The 38-year-old Calgary artist says his new direction is due in part to working on an instinctual level rather than pre-determining how a painting will look. It’s a reversal from previous works, which involved a traditional series of preliminary sketches.
“It’s the exact opposite to how I’ve worked or created anything up to this point,” White says from his home studio in southwest Calgary. “I feel so out of control with this show, but it’s the most exciting work I’ve ever made. The lack of control is exactly what I’ve wanted in the creative process.”

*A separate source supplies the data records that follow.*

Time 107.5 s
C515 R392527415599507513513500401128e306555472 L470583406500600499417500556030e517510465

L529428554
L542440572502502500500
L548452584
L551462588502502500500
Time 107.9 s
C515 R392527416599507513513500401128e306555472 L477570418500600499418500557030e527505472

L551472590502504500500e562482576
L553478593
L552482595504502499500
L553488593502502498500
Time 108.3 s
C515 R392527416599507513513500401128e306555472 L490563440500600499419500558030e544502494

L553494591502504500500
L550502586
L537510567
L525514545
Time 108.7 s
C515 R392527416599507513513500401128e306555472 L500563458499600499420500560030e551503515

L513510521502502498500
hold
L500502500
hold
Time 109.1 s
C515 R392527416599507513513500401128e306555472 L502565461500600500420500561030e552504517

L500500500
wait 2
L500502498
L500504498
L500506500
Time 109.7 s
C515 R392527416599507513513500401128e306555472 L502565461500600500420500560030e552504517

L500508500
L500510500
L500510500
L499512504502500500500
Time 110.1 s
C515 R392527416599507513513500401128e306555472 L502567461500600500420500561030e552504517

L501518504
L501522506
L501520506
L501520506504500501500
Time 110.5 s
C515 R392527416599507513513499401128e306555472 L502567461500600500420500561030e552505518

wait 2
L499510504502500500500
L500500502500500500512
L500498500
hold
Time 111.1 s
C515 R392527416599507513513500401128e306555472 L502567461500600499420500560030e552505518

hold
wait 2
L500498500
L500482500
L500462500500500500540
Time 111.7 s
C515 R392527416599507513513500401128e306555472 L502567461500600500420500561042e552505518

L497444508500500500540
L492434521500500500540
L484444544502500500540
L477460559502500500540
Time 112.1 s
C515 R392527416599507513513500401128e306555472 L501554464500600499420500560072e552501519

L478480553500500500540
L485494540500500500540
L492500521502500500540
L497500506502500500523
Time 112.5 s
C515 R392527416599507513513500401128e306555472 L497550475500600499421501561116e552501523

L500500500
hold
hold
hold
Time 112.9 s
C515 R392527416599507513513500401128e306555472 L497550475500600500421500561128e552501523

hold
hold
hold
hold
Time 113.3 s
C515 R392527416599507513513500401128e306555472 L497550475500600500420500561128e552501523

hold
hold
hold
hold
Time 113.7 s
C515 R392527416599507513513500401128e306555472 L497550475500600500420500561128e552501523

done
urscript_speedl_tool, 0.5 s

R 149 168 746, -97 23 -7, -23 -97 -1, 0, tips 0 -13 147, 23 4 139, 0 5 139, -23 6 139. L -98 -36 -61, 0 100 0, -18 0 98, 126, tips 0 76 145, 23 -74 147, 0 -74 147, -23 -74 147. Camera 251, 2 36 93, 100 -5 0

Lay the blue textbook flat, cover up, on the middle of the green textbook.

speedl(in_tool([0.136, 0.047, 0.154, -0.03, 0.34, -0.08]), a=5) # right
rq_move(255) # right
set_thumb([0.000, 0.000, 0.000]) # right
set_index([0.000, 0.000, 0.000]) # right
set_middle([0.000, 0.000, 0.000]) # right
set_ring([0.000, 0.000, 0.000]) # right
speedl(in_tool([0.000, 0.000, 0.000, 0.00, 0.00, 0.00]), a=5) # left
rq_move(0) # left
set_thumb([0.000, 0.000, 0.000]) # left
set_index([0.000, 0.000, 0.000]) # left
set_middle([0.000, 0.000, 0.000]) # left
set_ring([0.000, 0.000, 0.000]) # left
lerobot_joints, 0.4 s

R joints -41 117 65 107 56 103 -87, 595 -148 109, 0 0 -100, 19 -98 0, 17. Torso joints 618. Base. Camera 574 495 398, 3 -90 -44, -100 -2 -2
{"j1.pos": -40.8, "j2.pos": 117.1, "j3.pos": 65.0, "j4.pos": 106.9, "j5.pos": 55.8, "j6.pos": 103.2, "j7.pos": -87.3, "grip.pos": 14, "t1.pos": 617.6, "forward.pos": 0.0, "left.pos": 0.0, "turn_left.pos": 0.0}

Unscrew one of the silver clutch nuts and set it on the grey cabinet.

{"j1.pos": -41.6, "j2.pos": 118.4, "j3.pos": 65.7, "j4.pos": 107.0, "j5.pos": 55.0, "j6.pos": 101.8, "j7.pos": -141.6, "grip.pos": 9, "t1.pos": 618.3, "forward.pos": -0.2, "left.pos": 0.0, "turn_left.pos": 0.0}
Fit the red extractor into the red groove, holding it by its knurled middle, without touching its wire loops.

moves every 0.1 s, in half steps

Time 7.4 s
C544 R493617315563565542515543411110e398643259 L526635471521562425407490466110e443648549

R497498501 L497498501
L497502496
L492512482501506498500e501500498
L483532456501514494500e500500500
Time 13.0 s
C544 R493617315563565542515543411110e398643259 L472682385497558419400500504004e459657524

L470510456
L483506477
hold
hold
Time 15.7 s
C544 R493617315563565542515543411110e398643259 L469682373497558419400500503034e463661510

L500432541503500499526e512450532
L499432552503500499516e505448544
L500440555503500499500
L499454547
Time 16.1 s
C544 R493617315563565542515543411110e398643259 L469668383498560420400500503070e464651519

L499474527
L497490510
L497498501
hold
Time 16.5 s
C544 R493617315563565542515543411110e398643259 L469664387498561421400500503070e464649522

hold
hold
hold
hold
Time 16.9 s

Trained in graphic art at the Alberta College of Art and Design, White is a firm believer in having a solid background in anatomy, colour theory and composition before departing from classic technique. It took him years to truly understand Michelangelo’s thought that “the greatest artist understands the concept is in the marble, and the hand that obeys the intellect will set it free,” White says. He likens the experience to becoming fluent in a language before playing with vocabulary, and in an artistic sense, White is fluent in several.
In this new exhibition, White explores the stories of Zeus’s four lovers, Calisto, Europa, Io and Ganymede, which he sees representing different aspects of the mythical god’s desires. The idea of rapture has interested White for years, the forceful taking and surrender to the sublime, and he focuses on the moment of rapture for each of the lovers in every piece.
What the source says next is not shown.